27 Eylül’de Hıfzı Topuz vefat etti. Hıfzı Ağabey ailemizin en büyüğü idi, yaşı ve kıdemi ile de tabir-i caiz ise, gazetecilerin Şeyh ül muharririni. Bu da en büyük, en tecrübeli anlamına gelir. Kendisi hayatı boyunca ve uzun yıllar UNESCO’da mühim bir konu üzerinde durdu: Basın özgürlüğü. Bu da gazetecilik mesleğinin icra edilmesi için gereken koşulları belirtmek için jenerik olarak ortaya çıkan bir kavramdır.

Tarihsel olarak bu özgürlüğün kullanımı esas olarak gazeteleri ilgilendiriyordu, bugün ise tüm kitle iletişim biçimlerini kapsamaktadır. Dolayısıyla teknolojinin gelişmesiyle ortaya çıkan yeni bilgi araçlarını dikkate alarak iletişim özgürlüğünden bahsetmek daha doğru olacaktır. Bunlar radyo yayıncılığı, televizyon ve belki de en sık kullanılanı olan internettir. O zaman basın özgürlüğü demokrasiye hayat veren nefestir ve hukukun üstünlüğünün temel tezahürlerinden biri olması anlamında demokrasinin temel direklerinden biridir.

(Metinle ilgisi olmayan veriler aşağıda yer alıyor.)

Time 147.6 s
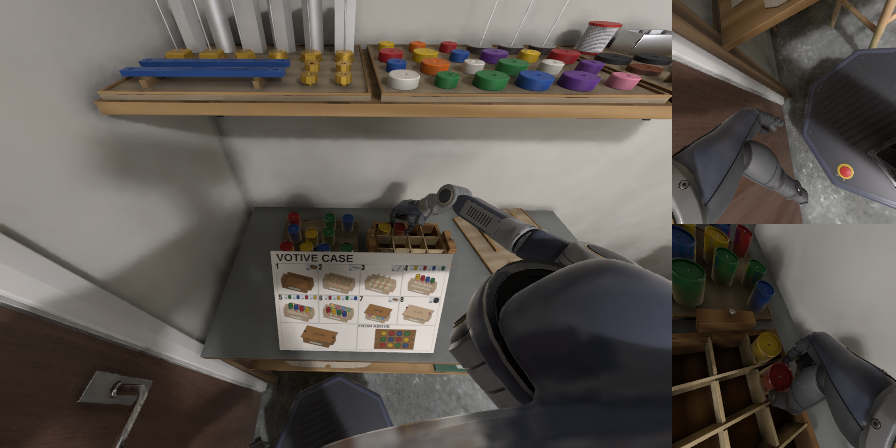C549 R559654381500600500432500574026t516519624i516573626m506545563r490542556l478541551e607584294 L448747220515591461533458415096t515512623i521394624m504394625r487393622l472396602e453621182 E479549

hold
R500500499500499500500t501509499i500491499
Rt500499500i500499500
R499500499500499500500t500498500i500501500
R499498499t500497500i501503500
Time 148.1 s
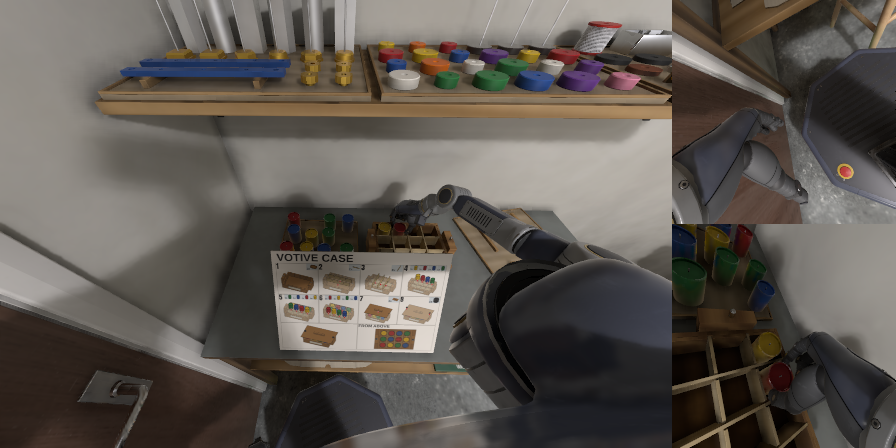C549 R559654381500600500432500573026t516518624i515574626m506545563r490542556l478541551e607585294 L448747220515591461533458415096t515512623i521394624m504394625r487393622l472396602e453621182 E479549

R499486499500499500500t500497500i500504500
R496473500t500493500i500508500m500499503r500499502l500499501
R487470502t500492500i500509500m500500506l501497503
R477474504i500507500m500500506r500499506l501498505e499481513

Basın özgürlüğü aynı zamanda kişinin gelişmesi, potansiyelini gerçekleştirmesinin hizmetindedir ve ekonomik kalkınma lehine eylemlerin savunulmasına veya desteklenmesine de dahil edilmelidir. Kısacası demokrasi ve basın özgürlüğü bir madalyonun iki yüzüdür, çünkü onları birbirinden ayırmak mümkün değildir. Basın haklarına saygı gösterilmeyen gerçek bir demokrasiden bahsedemeyiz ve dahası, demokratik olmayan bir rejimde basın özgürlüğünün gelişeceği de düşünülemez.

Yıllar boyunca basın özgürlüğü ile demokrasi arasındaki pozitif ve içsel ilişkinin doğası aşikâr görünüyordu. Günümüzde dünya çapında demokratik sistemlerin sağlığını ve dinamizmini etkileyebilecek manialar oldukça büyük ve üstesinden gelinmesi de bir hayli zor. Temelde demokrasi, bilgilerini güçlü, bağımsız medya kuruluşlarından alan, iyi bilgilendirilmiş seçmen kitlesine dayanır. Bunlar da seçmenlerin sağladığı kamu veya özel fonlarla desteklenirler.

Buna ek olarak, bağımsız medya ideal olarak hesap verebilirliği, şeffaflığı, katılımı ve demokratik süreçlere dahil olmayı teşvik eden bir dizi rolü yerine getirmelidir. İdeal olarak medya doğru ve güvenilir haberler yayar, bilinçli kamusal tartışma ve münazarayı kolaylaştırır, iktidardakilerden hesap sorar ve kamu çıkarlarını korumak için bir gözlemci görevi görür. Bu temel medyanın desteklediği açık ve hesap verebilir demokratik ortam aynı zamanda gazetecilik sektörünün uzun vadeli sağlığına ve özgürlüğüne de katkıda bulunur ve bu da adil kalkınmanın temeli olarak hizmet verir.

Her ne kadar bu verimli döngü idealize edilmiş olsa da Hıfzı Ağabey’in de belirttiği gibi demokrasi ve medya arasındaki bu ilişkinin temel varsayımları sorgulanmaya başlandı. Küreselleşme, yeni teknolojiler ve otoriterliğin yükselişi sonucu ortaya çıkan değişimler, bağımsız medyayı büyük ölçüde zayıflattı. Soğuk Savaş'ın sona ermesinden bu yana bağımsız medyanın özgürlüğünde, yeteneklerinde ve etkisinde istikrarlı küresel bir düşüş olduğunu maalesef gözlemliyoruz.